Graduates & Pay Negotiation

graduates

Graduates

In a previous article, I discussed Graduates and their First Job

Assuming that you are one of the fortunate graduates to have survived the job hunting jungle, what happens thereafter?   Well the employer has selected YOU (can you believe it?), over 98 other graduates for the position of (insert title).  It doesn’t matter that other graduates where smarter, good looking, talented or competent.  The employer rejected them and chose YOU.

The Offer

But then you get the offer. And your initial enthusiasm for the position evaporates before you’ve walked out of the building.  You wonder whether you can really get ahead on a net pay of Rxxx per month. You are unconcerned about the other items before net pay.  You realise that your dream of buying a BMW will have to wait. Unless you settle for the 1982 model.  Maybe the other graduates knew something that you didn’t.  You are rethinking whether you should accept the offer. Or go back into the job stampede with other graduates.

Graduates & Pay Negotiation

Unfortunately there is not that much room for graduates to negotiate with employers.  The reason is due to market supply/demand factors, employer job grades and remuneration bands.  While pay is always negotiable, the employer is unlikely to view your package in this way.

A graduate that does not have adequate work experience, is not in a strong position to negotiate higher pay compared to those who have already worked before.  Unfortunately, graduates that expect higher pay solely on account of having a degree or diploma, won’t win this round. The minimum required for the job offering Rxxx was the degree or diploma. It was not the maximum requirement.

Graduates & Field of Study

Generally, graduates from the science and commerce fields,  command higher pay compared to those from humanities and arts.  Until the market changes this position, don’t expect the pay gap between graduates with Accounting 3 versus English 3 to close.  Bear in mind that many graduates from humanities & arts struggle to land jobs, before they can even consider negotiating pay.

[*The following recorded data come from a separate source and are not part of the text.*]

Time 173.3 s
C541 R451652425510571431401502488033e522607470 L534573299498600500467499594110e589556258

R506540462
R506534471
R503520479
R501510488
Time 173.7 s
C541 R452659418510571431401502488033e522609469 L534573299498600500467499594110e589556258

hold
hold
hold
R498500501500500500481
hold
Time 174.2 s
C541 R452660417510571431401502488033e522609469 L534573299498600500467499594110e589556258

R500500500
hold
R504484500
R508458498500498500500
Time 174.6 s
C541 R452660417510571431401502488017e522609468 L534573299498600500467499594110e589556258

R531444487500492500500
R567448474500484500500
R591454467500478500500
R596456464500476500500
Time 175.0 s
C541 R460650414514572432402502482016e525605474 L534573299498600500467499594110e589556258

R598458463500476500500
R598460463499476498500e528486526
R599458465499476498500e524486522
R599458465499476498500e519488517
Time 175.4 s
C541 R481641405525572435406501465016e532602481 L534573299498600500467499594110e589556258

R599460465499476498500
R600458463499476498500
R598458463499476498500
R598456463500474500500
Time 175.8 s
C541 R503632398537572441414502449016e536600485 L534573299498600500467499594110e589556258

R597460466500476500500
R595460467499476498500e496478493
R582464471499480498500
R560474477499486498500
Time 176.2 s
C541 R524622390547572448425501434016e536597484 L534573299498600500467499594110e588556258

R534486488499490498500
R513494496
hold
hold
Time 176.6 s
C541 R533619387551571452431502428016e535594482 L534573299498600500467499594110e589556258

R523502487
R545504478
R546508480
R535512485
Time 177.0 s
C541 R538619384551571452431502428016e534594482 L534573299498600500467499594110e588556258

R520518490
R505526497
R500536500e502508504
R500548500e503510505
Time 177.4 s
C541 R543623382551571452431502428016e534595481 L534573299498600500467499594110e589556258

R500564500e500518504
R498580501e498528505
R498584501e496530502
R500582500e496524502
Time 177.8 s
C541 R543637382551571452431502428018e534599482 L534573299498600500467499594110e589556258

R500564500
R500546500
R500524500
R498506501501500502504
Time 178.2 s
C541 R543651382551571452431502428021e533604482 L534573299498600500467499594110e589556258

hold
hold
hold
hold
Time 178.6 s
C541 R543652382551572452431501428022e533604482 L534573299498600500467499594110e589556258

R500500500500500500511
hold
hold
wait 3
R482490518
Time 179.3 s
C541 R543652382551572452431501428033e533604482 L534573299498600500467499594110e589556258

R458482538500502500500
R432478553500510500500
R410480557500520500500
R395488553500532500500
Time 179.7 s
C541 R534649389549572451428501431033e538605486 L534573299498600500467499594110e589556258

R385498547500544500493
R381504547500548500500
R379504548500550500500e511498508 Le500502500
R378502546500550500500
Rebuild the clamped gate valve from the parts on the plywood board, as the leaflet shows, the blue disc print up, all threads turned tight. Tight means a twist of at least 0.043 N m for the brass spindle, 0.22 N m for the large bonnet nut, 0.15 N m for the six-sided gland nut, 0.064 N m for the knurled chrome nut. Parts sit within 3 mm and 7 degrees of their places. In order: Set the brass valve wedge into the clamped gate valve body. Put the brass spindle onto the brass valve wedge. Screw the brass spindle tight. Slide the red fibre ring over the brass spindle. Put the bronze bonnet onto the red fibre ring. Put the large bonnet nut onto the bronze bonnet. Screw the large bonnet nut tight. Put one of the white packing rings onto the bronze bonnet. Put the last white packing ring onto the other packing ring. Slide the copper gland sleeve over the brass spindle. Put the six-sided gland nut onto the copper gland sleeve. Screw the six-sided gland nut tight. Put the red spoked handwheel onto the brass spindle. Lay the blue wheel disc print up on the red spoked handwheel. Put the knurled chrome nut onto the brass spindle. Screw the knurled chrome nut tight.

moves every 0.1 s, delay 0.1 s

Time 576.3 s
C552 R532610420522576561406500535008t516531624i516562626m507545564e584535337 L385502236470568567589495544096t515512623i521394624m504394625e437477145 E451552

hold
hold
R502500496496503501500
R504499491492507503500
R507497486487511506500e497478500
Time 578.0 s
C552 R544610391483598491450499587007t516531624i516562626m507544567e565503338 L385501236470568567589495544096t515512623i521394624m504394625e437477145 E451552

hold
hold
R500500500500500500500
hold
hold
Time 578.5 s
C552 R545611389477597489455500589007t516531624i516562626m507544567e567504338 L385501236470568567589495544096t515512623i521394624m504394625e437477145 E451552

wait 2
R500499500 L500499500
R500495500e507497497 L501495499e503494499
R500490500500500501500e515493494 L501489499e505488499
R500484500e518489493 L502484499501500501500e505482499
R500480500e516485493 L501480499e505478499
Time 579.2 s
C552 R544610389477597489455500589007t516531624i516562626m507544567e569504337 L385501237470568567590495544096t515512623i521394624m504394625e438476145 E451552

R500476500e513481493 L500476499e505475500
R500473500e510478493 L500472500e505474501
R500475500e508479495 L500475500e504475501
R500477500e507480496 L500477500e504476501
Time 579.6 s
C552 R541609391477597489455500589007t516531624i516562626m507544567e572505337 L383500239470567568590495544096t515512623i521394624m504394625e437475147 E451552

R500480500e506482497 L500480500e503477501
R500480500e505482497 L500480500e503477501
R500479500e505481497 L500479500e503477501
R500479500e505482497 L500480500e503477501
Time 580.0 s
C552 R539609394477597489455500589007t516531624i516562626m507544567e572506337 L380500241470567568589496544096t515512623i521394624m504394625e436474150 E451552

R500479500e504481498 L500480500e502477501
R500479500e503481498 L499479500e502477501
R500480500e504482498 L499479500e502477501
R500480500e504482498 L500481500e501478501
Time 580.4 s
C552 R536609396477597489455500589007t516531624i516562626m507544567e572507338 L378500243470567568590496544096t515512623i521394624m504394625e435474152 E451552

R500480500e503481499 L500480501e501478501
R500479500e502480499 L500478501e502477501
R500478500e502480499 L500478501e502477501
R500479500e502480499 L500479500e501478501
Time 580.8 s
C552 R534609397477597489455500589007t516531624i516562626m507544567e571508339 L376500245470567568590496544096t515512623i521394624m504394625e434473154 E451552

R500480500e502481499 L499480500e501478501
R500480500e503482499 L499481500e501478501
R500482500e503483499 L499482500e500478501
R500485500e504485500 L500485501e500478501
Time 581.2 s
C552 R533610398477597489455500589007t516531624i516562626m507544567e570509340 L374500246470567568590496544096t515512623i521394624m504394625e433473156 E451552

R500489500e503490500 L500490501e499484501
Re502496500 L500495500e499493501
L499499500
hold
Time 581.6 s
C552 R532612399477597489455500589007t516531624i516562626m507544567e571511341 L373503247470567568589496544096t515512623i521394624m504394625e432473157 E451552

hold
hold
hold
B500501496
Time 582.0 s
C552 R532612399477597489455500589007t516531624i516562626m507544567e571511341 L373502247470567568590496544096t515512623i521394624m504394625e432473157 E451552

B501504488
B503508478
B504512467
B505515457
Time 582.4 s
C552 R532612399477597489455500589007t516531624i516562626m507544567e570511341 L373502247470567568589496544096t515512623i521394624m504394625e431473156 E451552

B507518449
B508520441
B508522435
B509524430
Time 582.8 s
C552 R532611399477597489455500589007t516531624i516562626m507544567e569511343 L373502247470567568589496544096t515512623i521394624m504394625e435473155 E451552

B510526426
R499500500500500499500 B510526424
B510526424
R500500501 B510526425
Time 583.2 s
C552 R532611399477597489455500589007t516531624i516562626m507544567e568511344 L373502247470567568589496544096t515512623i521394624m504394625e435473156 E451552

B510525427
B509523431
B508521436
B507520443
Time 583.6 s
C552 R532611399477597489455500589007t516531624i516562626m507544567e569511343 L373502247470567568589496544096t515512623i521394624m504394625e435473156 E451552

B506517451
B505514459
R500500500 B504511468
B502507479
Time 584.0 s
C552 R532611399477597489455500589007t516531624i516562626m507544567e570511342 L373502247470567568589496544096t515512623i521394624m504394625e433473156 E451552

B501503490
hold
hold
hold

You versus Other Graduates

So you are special?  You are not in the same league as other graduates?   Well it may help in the negotiation process to know your potential and demonstrating to the employer why you are special.  In the course of an interview, it will come down to the how much you will be getting.  If you have clearly shown that you stand above other graduates applying for the job,  you could try to negotiate. You do not need to automatically accept what is given and reply “ok” ending it there.  You could discuss the pay with the employer when an offer has been made.  Graduates should discuss pay in the context of job responsibilities and their potential contribution. Remember we are assuming that you are special, not in the same league as other graduates.

In the end,  getting a job is not only about the pay.  There are other graduates that would jump on board for the position that you’ve been offerred. You should investigate the package that the employer offers graduates – thoroughly checking out the opportunities, training, development, benefits, incentives and perks.  You may discover a lot more hidden value in the offer than what you expected.